Overview
CREATE SINK connects Materialize to external systems for streaming data out. Sinks continuously export updates from sources, tables, materialized views, or views to external destinations.
Syntax
CREATE SINK [IF NOT EXISTS] <sink_name>
[IN CLUSTER <cluster_name>]
FROM <source | table | materialized_view>
INTO KAFKA CONNECTION <connection_name> (
TOPIC '<topic_name>',
<kafka_options>
)
[KEY (<column> [, ...])]
FORMAT { AVRO | JSON | TEXT | BYTES }
[ENVELOPE { UPSERT | DEBEZIUM }];
Supported Destinations
Kafka/Redpanda Sinks
Stream data to Kafka or Redpanda topics:
CREATE CONNECTION kafka_conn TO KAFKA (
BROKER 'kafka.example.com:9092',
SASL MECHANISMS = 'PLAIN',
SASL USERNAME = 'user',
SASL PASSWORD = SECRET kafka_password
);
CREATE SINK orders_sink
FROM orders_view
INTO KAFKA CONNECTION kafka_conn (TOPIC 'orders')
KEY (order_id)
FORMAT AVRO USING CONFLUENT SCHEMA REGISTRY CONNECTION csr_conn
ENVELOPE UPSERT;
Parameters
Name of the sink to create
Name of the source, table, materialized view, or view to export
Name of the Kafka connection to use
Name of the Kafka topic to write to
Cluster where the sink will run. Defaults to the active cluster.

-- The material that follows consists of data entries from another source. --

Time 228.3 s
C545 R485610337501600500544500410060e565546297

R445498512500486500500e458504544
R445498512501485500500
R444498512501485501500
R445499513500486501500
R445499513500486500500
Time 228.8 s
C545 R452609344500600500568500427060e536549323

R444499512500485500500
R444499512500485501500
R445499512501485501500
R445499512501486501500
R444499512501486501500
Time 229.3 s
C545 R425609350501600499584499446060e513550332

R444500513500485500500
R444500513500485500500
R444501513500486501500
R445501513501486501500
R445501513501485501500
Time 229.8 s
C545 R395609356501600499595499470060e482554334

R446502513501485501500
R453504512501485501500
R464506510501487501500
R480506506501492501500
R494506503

Export data in Avro format with schema registry integration:
CREATE SINK avro_sink
FROM my_view
INTO KAFKA CONNECTION kafka_conn (TOPIC 'my_topic')
KEY (id)
FORMAT AVRO USING CONFLUENT SCHEMA REGISTRY CONNECTION csr_conn
ENVELOPE UPSERT;
Features:
- Automatic schema registration
- Column name sanitization
- Type conversion to Avro types
- Schema evolution support
Type Mapping:
integer → Avro int
bigint → Avro long
text → Avro string
boolean → Avro boolean
double precision → Avro double
timestamp → Avro long with timestamp-micros
jsonb → Avro string with io.debezium.data.Json
Export data as JSON objects:
CREATE SINK json_sink
FROM my_view
INTO KAFKA CONNECTION kafka_conn (TOPIC 'my_topic')
KEY (id)
FORMAT JSON
ENVELOPE UPSERT;
Output Example:
Text/Bytes Format
Export single-column data:
CREATE SINK text_sink
FROM single_column_view
INTO KAFKA CONNECTION kafka_conn (TOPIC 'my_topic')
FORMAT TEXT
ENVELOPE UPSERT;
Envelopes
Upsert Envelope
Standard key-value semantics for inserts, updates, and deletes:
CREATE SINK upsert_sink
FROM users
INTO KAFKA CONNECTION kafka_conn (TOPIC 'users')
KEY (user_id)
FORMAT JSON
ENVELOPE UPSERT;
Behavior:
- Insert: New key → Emit full row
- Update: Existing key → Emit new row (old row not included)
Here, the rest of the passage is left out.